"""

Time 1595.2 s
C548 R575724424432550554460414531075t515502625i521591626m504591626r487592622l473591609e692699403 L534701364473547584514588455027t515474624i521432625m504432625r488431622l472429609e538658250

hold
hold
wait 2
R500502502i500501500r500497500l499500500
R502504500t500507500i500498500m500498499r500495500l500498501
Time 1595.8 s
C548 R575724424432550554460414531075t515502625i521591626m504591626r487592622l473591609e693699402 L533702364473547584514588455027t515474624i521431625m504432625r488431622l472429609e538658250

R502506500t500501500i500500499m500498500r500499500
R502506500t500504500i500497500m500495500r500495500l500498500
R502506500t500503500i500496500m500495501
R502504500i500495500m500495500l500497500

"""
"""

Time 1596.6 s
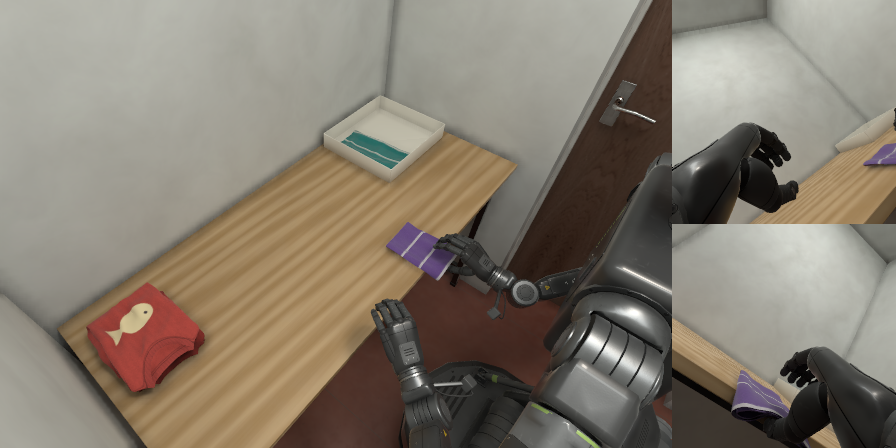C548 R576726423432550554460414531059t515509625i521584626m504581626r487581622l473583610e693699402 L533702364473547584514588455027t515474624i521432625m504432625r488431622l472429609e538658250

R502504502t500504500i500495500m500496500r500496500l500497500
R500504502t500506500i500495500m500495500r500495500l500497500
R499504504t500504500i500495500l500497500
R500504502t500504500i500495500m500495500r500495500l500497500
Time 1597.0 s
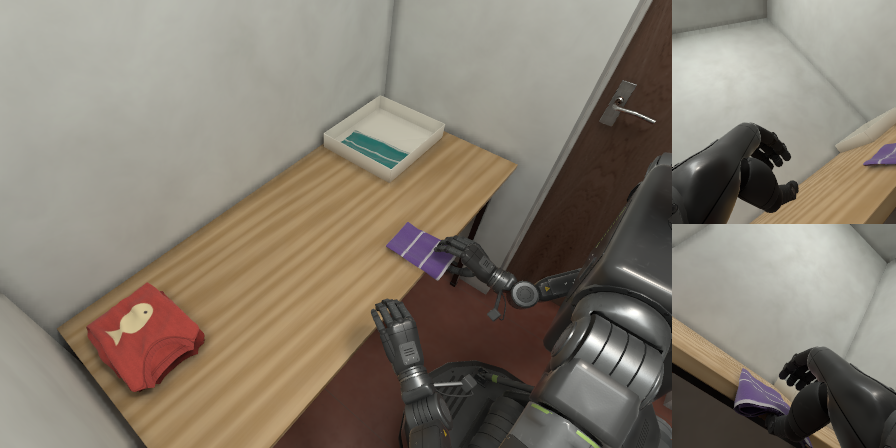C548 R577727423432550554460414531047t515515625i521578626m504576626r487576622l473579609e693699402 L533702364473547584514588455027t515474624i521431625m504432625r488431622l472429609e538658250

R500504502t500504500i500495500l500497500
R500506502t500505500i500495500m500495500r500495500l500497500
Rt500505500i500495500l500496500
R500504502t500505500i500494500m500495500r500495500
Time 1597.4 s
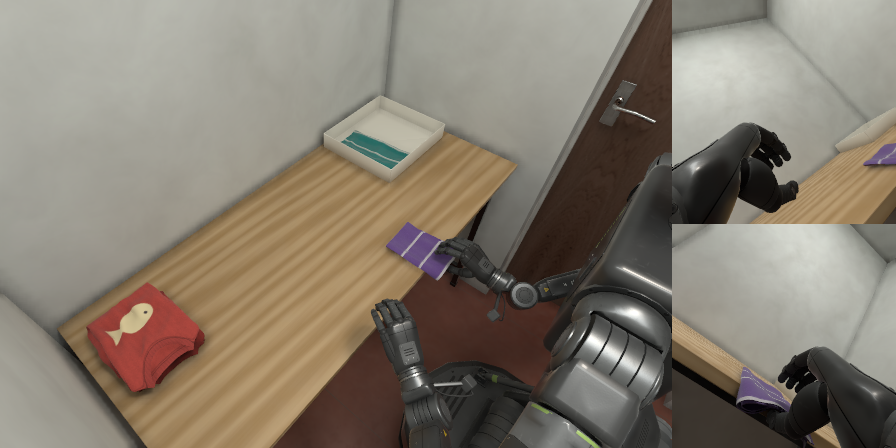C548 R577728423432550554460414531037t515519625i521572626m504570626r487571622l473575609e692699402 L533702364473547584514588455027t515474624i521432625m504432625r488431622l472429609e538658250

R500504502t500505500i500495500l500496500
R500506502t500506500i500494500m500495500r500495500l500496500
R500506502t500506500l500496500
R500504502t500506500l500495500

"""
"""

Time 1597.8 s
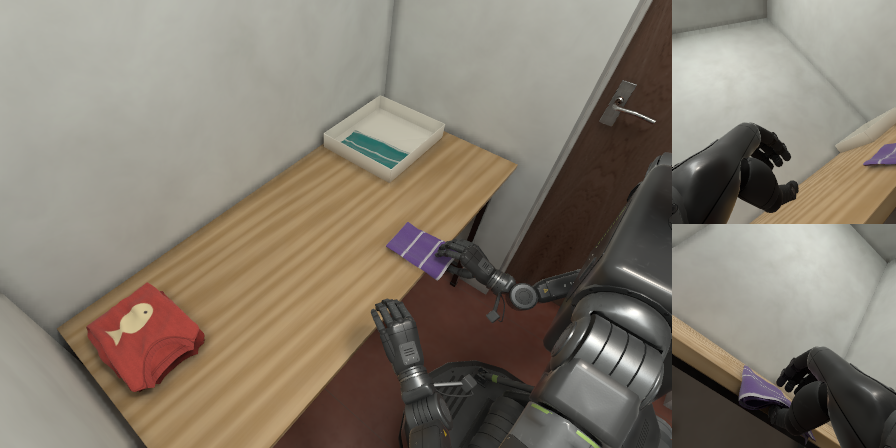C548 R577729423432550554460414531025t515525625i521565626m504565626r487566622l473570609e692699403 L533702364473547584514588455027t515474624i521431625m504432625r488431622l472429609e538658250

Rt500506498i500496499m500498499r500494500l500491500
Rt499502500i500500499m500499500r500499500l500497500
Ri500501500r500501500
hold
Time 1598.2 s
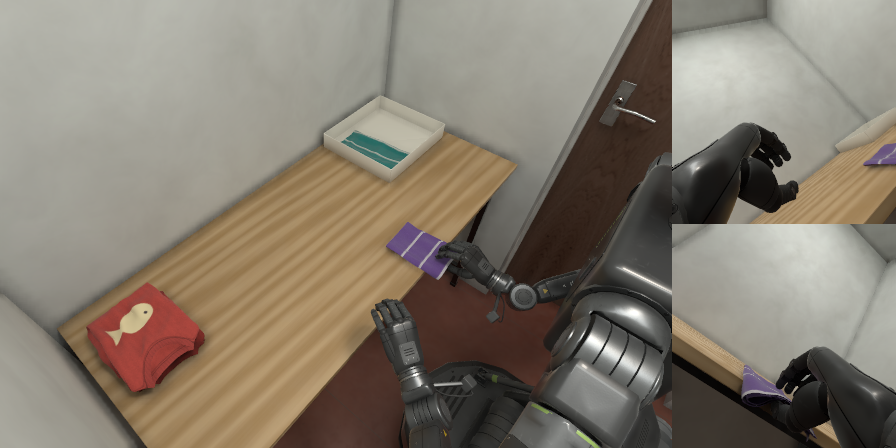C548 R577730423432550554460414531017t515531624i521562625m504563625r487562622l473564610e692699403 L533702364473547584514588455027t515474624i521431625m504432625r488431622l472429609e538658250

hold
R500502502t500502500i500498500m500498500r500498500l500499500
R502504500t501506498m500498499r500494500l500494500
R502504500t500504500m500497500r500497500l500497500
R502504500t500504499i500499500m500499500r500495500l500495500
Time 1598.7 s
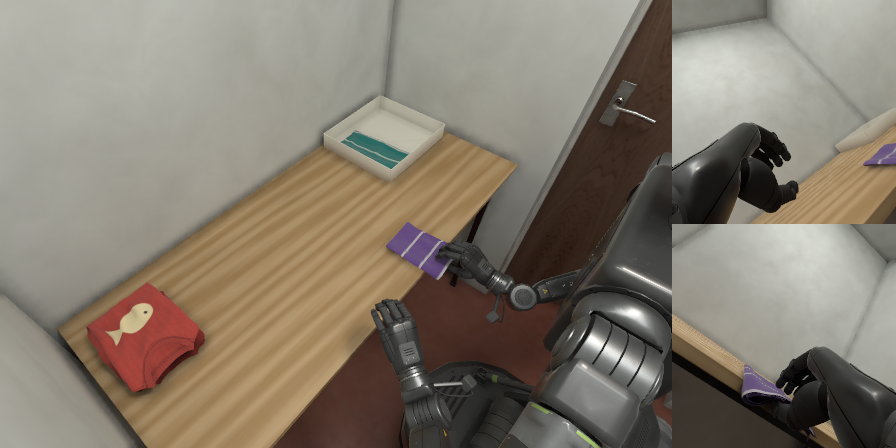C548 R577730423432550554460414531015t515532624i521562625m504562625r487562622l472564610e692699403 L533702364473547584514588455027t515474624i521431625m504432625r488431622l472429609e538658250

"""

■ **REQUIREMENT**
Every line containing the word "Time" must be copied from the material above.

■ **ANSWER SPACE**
Time 1595.2 s
Time 1595.8 s
Time 1596.6 s
Time 1597.0 s
Time 1597.4 s
Time 1597.8 s
Time 1598.2 s
Time 1598.7 s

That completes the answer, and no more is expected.